Surprising conclusions in a study of racial, socioeconomic disparities in U.S. hospitals

About Emily Willingham

Emily Willingham (@ejwillingham) is AHCJ's core topic leader on the social determinants of health. She is a science journalist whose work has appeared in the Washington Post, San Francisco Chronicle, Wall Street Journal, Scientific American, and Forbes, among others, and co-author of "The Informed Parent: A Science-Based Guide to Your Child's First Four Years."

Racial and socioeconomic disparities in outcomes among hospitalized patients?

Don’t blame the hospitals, say the authors of this JAMA Network Open study. They looked at factors that might underlie known divergences in health outcomes based on socioeconomic status and race or ethnicity, with a focus on heart attacks, heart failure and pneumonia. Their findings suggest that hospitals perform similarly across socioeconomic and ethnic groups but that something “systemic” must explain the differences among these populations.

Worth noting, the researchers also found that black patients had lower mortality rates than white patients, which they say fits with previous findings, although an explanation is elusive. One possible explanation is the survivorship effect: people who live into old age do so because of overall good health. It may be that older black patients have overall better health than older white patients who reached that age for other, confounding reasons.

A major caveat for this study is that 75 percent of the hospitals that were candidates for inclusion were excluded because their patient populations weren’t diverse enough for analysis. That means that these findings represent only hospitals from areas that are sufficiently diverse for study inclusion. Hospitals where workers experience less patient population diversity might have very different outcomes in these comparisons.

Related coverage is limited.

Story ideas

How much do journalists attend to studies about racial or socioeconomic disparities relative to a trial for a blockbuster drug meeting its primary endpoint? Is media coverage itself a factor in these disparities?

The JAMA journals make tracking page views and shares easy by offering a tracker at the top of every published article. A look at this study, which was published on Sept. 7, shows just over 1,000 views and an Altmetric score, which indicates social media interest, of 35. A breakdown of that score shows that only one news outlet (Cardiovascular Business, natch) links back to the story and that the published study has gotten 45 tweets.

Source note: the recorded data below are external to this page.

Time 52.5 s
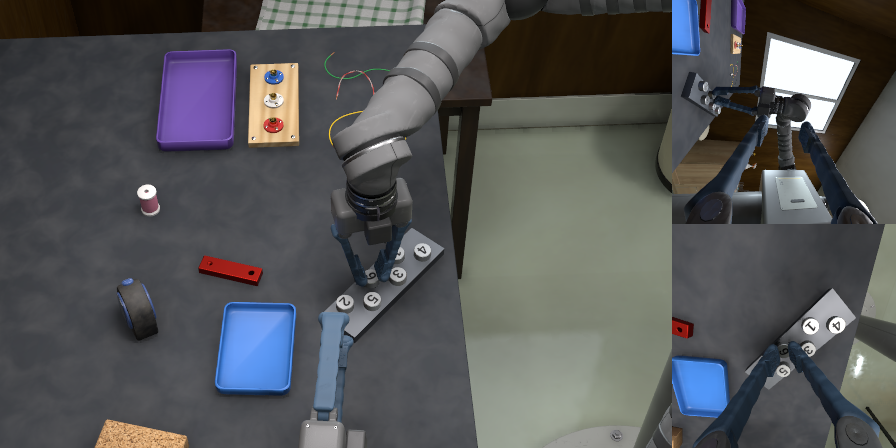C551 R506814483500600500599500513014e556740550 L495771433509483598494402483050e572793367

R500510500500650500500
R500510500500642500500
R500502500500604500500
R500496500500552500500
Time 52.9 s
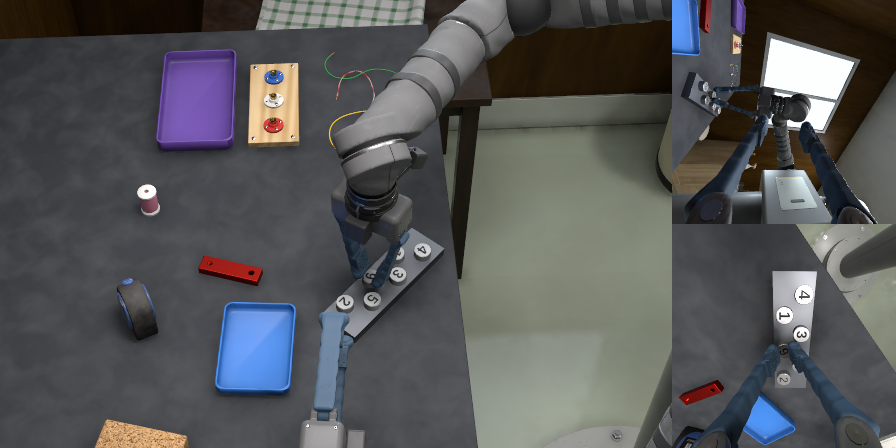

Yet this is a story about major outcome differences for some of the most common, potentially fatal conditions US adults face: heart attacks, pneumonia, and heart failure.

Meanwhile, a report from the same day in the same journal about the hot topic of telemedicine-based monitoring — in this case, monitoring blood pressure in adults with uncontrolled hypertension, subpopulation of patients — has garnered more than 12,000 views and has an Altmetric score of 65 in the same amount of time. A breakdown of the Altmetric score shows that six news outlets picked this one up, including Politico and MedPage Today. And it’s a follow-up of an already reported study.